The second time, just before Christmas, she came out fighting. In spite of having been jammed into a small space for hours, with hands and feet bound and mouth taped shut, she was determined to embrace life with all the risks that entailed. For weeks, she’d brushed off my concerns about conserving her energy, going out at night alone, and piloting her enormous Buick around the island instead of calling a cab. Good gravy, wasn’t she almost eighty-one years old? And besides that, she could barely see over the steering wheel.
I took a deep breath and lowered my voice so the entire marina wouldn’t hear us squabbling on the deck of her houseboat. “Your sons will have conniptions if they hear you’re driving again,” I said. “Lots of things can go wrong—the traffic is terrible this time of year—”
She gripped my wrist with her tiny fingers. “When you look at it without your blinders on, Hayley Snow,” she said, “isn’t life just one big series of close calls? We all have to go sometime,” she added with an impish tilt to her head. “And I’ve realized that I don’t want to go feeling any regrets. And I’d definitely regret spending the rest of my life acting like a scared old lady.” She grinned and patted my hand. “My training shift at the cemetery starts at three. You’re coming for a tour at four so I can practice, right? How about we compromise and you’ll drive me home? That way you can walk over to the cemetery, burn off a few calories, and earn points with your gym trainer,” she finished with a sly wink.

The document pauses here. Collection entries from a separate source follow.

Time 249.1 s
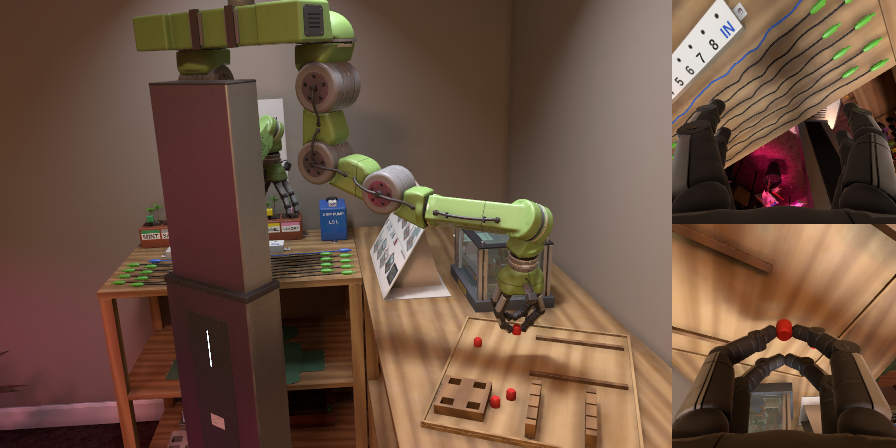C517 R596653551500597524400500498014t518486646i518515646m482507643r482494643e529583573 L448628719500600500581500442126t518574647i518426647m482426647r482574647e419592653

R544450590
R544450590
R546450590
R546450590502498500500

I sighed and nodded my agreement. I’d been had and we both knew it.
She hurried down the dock to her metallic green car and I buried myself in my work in order to avoid watching the big sedan back and fill. When she’d extracted the vehicle from its tight parking space, she careened across the Palm Avenue traffic, tires squealing and horn blaring.
I plugged my ears and tried not to look. I had my own problem to attend to: roughing out a plan for my latest restaurant review roundup, tentatively called “Paradise Lunched.” My new boss, Palamina Wells, was turning out to be a lot more hands-on than any of us working at Key Zest had expected when she assumed half ownership of the magazine in January. Instead of the cheerleader I’d anticipated, she was watching me like a pastry chef eyes salted caramel. Like I might turn on her at any moment.
“I know I’m giving a lot of suggestions right now. I’ll back off once I get a handle on things,” she’d told us in a staff meeting yesterday. “In the meantime, let’s work on making our lead paragraphs truly memorable. Think tweetable, think Buzzfeedable, think Instagram envy. Let’s make them irresistibly viral, okay?”
Irresistibly viral felt like a lot to ask from an article on lunch.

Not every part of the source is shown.